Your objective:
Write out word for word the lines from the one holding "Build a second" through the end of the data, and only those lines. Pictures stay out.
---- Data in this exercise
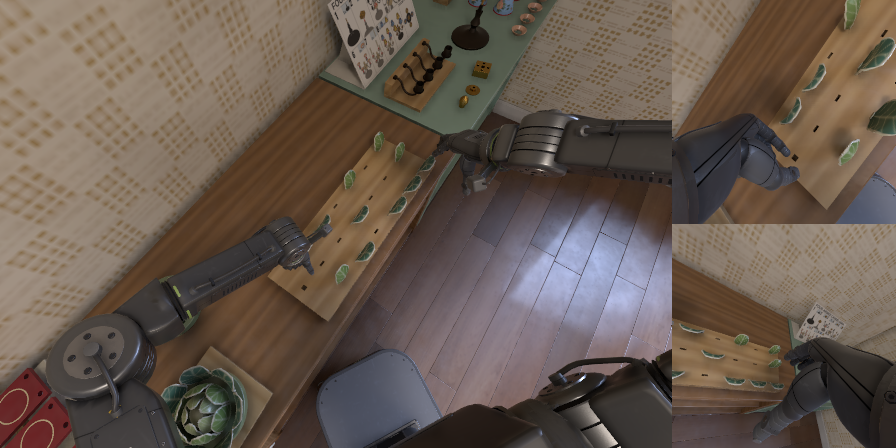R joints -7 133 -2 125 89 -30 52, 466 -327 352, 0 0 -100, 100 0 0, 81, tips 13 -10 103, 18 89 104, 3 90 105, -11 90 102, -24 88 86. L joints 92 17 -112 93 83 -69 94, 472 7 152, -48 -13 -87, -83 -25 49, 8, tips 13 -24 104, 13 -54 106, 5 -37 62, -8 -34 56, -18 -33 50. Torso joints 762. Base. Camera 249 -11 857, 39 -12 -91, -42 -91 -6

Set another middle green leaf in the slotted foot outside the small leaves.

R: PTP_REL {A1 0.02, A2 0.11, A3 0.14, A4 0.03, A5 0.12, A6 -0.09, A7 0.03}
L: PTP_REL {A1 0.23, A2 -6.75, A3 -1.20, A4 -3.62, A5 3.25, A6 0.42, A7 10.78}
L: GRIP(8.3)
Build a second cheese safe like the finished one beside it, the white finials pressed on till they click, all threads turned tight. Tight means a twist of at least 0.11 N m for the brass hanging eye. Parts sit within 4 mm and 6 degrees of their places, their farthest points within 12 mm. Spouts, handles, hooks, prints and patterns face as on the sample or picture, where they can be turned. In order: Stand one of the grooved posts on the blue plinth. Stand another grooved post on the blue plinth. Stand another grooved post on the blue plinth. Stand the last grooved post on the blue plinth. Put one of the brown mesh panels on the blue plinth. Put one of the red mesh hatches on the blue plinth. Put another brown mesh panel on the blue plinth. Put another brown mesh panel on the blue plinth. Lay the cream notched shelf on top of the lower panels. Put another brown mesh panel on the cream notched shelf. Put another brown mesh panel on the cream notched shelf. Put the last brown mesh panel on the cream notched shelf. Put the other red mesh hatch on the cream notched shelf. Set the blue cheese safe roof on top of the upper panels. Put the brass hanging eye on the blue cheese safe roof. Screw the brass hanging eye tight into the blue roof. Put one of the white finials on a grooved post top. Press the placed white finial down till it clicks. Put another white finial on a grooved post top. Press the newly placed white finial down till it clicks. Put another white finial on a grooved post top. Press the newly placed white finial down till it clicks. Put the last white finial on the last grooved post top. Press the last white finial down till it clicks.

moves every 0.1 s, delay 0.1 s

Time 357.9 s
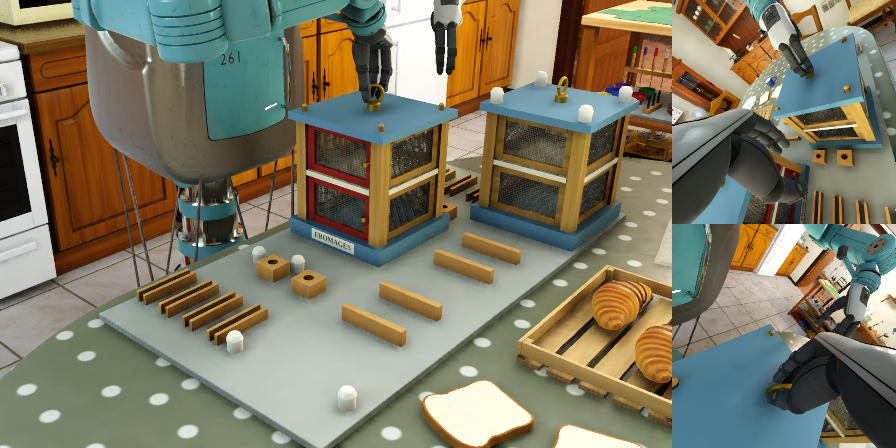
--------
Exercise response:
Build a second cheese safe like the finished one beside it, the white finials pressed on till they click, all threads turned tight. Tight means a twist of at least 0.11 N m for the brass hanging eye. Parts sit within 4 mm and 6 degrees of their places, their farthest points within 12 mm. Spouts, handles, hooks, prints and patterns face as on the sample or picture, where they can be turned. In order: Stand one of the grooved posts on the blue plinth. Stand another grooved post on the blue plinth. Stand another grooved post on the blue plinth. Stand the last grooved post on the blue plinth. Put one of the brown mesh panels on the blue plinth. Put one of the red mesh hatches on the blue plinth. Put another brown mesh panel on the blue plinth. Put another brown mesh panel on the blue plinth. Lay the cream notched shelf on top of the lower panels. Put another brown mesh panel on the cream notched shelf. Put another brown mesh panel on the cream notched shelf. Put the last brown mesh panel on the cream notched shelf. Put the other red mesh hatch on the cream notched shelf. Set the blue cheese safe roof on top of the upper panels. Put the brass hanging eye on the blue cheese safe roof. Screw the brass hanging eye tight into the blue roof. Put one of the white finials on a grooved post top. Press the placed white finial down till it clicks. Put another white finial on a grooved post top. Press the newly placed white finial down till it clicks. Put another white finial on a grooved post top. Press the newly placed white finial down till it clicks. Put the last white finial on the last grooved post top. Press the last white finial down till it clicks.

moves every 0.1 s, delay 0.1 s

Time 357.9 s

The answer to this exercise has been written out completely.